ARTIST SPOTLIGHT: Want of Sin

Want of Sin comprises vocalist Bliss Baubas, guitarists Mark Curda and Xeion Cramer, bassist Jordan Steimke, keyboardist Trisha Peterson and drummer Adam Troyer. Formed in 2019, they are an experimental black metal band who incorporate elements of post-rock and shoegaze. Peterson played her first show with Want of Sin at Last Rites on Saturday evening, which also featured a stacked bill of local antifascist hard hitters It Is Dead and Minneapolis acts Tenant and Nekrotisk.

Baubas and Curda are the two founders of Want of Sin, as well as the two remaining original members. “We really wanted to do something that was black metal, and we had a completely different lineup and sound before having the group of people we’re currently with,” Baubas explains. “I actually wasn’t a musician at the time; I learned how to scream while we were recording our first album (laughs).”

“It started as just four friends hanging out playing video games and deciding to start a band,” Curda adds. “Xeion is a good friend of ours who played in previous bands with me.”

“We had a mutual friend who invited us all to a Halloween party, and Mark and I got talking in the kitchen during the party about jamming,” Troyer recalls. “We had a great time doing that, and then he asked if I wanted to be the new drummer.”

Steimke shares how he joined, “Adam and I used to play in a different band together and we had a whole jam space setup in my basement. These guys needed a place to practice so they started jamming in my basement; their previous bassist was moving away but I was available to play, so I joined from there.”

“I casually met Bliss, Mark and Xeion at X-Ray Arcade at a Priest show,” Peterson said. “The original plan was that I was going to fill in for Bliss on vocals because she was going to Germany, but what ended up happening is we were at practice, and Jordan has a really nice Victorian grand piano in his house. I was upstairs playing it, and Adam runs upstairs freaking out saying that they’ve been looking for a keyboard player for like a year. As soon as Bliss came back, they asked me to play keyboards for the band permanently. I haven’t played keys in a band since 2011 and thought I was never going to do it again…I literally sold all my shit six months ago…and now I’m playing keys in a band again (laughs).”

Want of Sin’s name is a reference to funerary announcements from the Victorian age. Curda describes the band’s songwriting process, “Some of it is stuff I write in my free time, that we then arrange, play and edit at practice. Other times we’ll have half a song and then just keep jamming and throw stuff in.”

“This group has really good chemistry,” Peterson affirms. “Even just from the last two practices, we’re really excited to share what’s been brewing.”

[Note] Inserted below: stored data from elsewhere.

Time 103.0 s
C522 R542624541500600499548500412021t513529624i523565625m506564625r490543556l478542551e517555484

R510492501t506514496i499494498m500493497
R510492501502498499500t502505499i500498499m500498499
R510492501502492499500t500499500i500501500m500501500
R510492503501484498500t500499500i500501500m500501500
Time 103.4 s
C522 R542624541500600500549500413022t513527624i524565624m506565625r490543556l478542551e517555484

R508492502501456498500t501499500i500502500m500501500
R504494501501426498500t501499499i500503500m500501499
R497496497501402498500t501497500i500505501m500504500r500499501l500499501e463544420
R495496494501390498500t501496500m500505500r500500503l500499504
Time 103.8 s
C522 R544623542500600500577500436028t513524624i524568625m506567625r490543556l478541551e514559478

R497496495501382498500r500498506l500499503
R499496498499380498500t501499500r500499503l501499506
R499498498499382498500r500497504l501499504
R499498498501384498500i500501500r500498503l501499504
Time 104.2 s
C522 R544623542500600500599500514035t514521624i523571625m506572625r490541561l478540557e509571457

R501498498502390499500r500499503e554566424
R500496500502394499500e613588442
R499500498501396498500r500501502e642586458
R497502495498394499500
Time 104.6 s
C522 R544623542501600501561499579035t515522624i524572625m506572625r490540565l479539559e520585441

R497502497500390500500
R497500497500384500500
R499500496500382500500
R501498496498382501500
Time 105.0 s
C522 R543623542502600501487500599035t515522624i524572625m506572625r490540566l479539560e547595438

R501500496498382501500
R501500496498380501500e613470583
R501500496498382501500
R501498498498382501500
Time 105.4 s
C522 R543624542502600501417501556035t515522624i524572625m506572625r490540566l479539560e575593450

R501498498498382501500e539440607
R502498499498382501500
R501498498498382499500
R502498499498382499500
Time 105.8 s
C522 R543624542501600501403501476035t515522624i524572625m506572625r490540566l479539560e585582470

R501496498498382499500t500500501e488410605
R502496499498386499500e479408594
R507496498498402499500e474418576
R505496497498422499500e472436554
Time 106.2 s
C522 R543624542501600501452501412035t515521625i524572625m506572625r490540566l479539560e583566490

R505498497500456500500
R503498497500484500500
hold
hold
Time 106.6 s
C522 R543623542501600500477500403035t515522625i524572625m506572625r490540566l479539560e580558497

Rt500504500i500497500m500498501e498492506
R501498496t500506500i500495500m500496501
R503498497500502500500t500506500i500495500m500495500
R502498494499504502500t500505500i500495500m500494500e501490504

On her lyrics, Baubas shares, “I’m the only one who writes them but now that Trisha is here, I run them by her before I actually implement them because she relates to a lot of them. I grew up between being Catholic and fundamentalist evangelical, and a lot of that kind of plays into our greater themes of the “wanting of sin”; there’s a lot of references to things like baptism and taking the Lord’s name in vain, but they also tie into things like trauma and mental health. I also suffer from borderline personality disorder, and one of our songs “Water Damage” originated from when I was living alone in Germany and was trying to represent what it’s like having BPD by referencing the seasons like spring, winter and decay bleeding into a person.”

Want of Sin’s latest single “Baptism” came out in December. “I got out of a really shitty relationship with an egomaniacal narcissist, and I associate narcissism more or less with the Catholic church,” Baubas discloses about the song. “It puts you in the place of a priest and the whole idea of idolizing a person, but then coming to the realization that someone’s not a God at all. But in that moment, they might as well be, because they’re the only person that exists in your mind at that time.”

The band is currently working on their next album, “Hydrophobic”, which thematically revolves around water. They are collecting field recordings of rainstorms and a water wheel to incorporate into the album. Curda elaborates, “There’s a whole backing theme of how water starts with rain, then it comes down and goes into a lake or pond where the baptism is happening, then it goes down the stream past rapids and water wheel into an ocean, and then finally it evaporates before going through the cycle again. Doing the field recordings has been a trial; catching rain and thunderstorms at just the right day and time is a challenge. We wanted to find an actual water wheel to get sounds from because the album kind of represents the cycle of mental health with how a person can transition or turn into someone with a totally different personality. A lot of the wheels we’ve found around Wisconsin either weren’t running or were broken, and we finally found a working one where we arrived 30 minutes after they closed down the shop. We drove all the way to Augusta, Wisconsin to find another (laughs).”

Want of Sin play Da Bar on May 10 and X-Ray Arcade on May 22.